As a startup, it was not entirely possible for Graphcore to run its MLPerf results on something higher than its POD64 system (shown below) for BERT with the POD16 machine for ResNet-50 calculations less plentiful. Google and Nvidia bring complete supercomputers to the MLperf game. âWe can scale up to 64,000. It’s not something we’ll do next week, but we’re definitely looking to join the others sooner,â says Fyles. âThe sweet spot for our current customers is around POD16 and POD64, it’s the people who get PIIs to experiment. Ease of scaling is built into our architecture.
âWe could have done more with a more scalable system, but we show in these benchmarks how we configured the machines to take advantage of disaggregation,â says Fyles. He adds that by choosing different configurations to meet the needs of different workloads (ResNet vs preprocessing / data intensive BERT), they can show how different systems can deliver optimized performance and efficiency, depending on training requirements. .

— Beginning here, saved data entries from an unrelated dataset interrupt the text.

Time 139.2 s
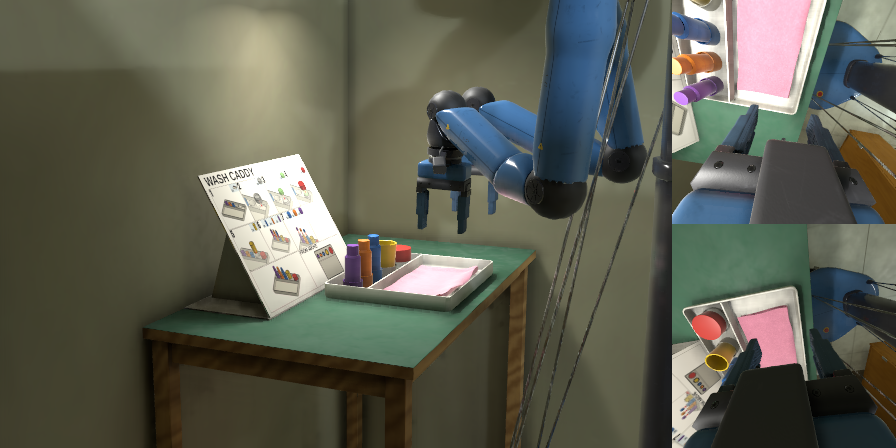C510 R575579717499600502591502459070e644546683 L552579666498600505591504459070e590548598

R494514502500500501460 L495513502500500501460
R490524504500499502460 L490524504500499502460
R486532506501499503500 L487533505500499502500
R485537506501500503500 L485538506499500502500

Graphcore is directly targeting Nvidia’s DGX A100. âWe want to bring a different hardware architecture and platform that is not just another HBM-based accelerator system. Nvidia hasn’t released a price for the A100 system, but based on market information and what resellers tell us, it’s around $ 300,000. A POD16 from us costs $ 149,000.

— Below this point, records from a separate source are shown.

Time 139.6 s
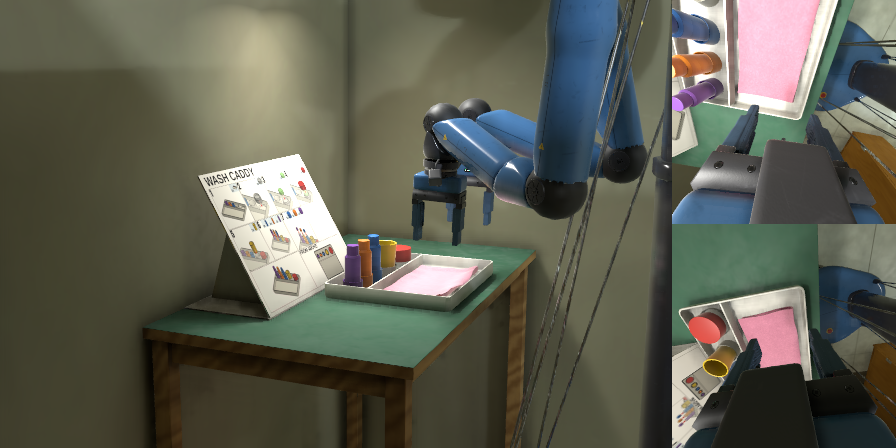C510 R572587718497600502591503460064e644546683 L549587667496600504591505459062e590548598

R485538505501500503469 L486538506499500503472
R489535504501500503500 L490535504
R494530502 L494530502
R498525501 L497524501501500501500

Graphcore plans to do future training sessions for MLPerf that go beyond the POD64 setup in future iterations of the benchmark with systems that are more on par with what Google and Nvidia are submitting, although this is a stretch for the moment. âWe want to do it in 128, 256, and although it won’t be next week, 512,â Fyles says. âIt’s an investment to show that we are here, that we are in this space and that we compete on references and applications in the same way as the others. “
Scalable systems, while still matching pure performance against the DGX A100 or TPU4 when standardizing results, are not to be sneezed at. Seeing the only software scalability of the Class 512 system in the wild will be interesting, although we wonder if it will be ready by the next MLPerf training session.

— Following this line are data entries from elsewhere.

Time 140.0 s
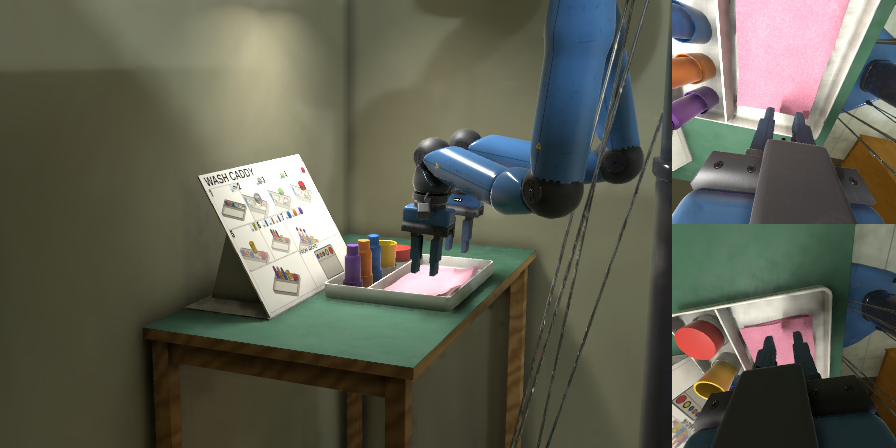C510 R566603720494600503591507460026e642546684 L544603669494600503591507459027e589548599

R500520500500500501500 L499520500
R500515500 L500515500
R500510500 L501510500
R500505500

Remember what was said above about finding an angle when you’re slightly at a performance disadvantage? Find a unique angle. Another proven tip is to choose which benchmark segments you want to report, which MLPerf runners are known to do. Graphcore went beyond the MLPerf suite entirely today and chose a particular benchmark, EfficientNet, which they believe means important things to some of their early customers. Here they were able to show even more dramatic price per dollar advantages over Nvidia’s DGX A100:
âWe are delighted to share our outstanding results: a BERT workout time of just over 9 minutes and a ResNet-50 workout time of 14.5 minutes on our IPU-POD.64,
said Fyles. “It’s the AI ââperformance levels of supercomputers, which puts us well ahead of NVIDIA in performance per dollar.”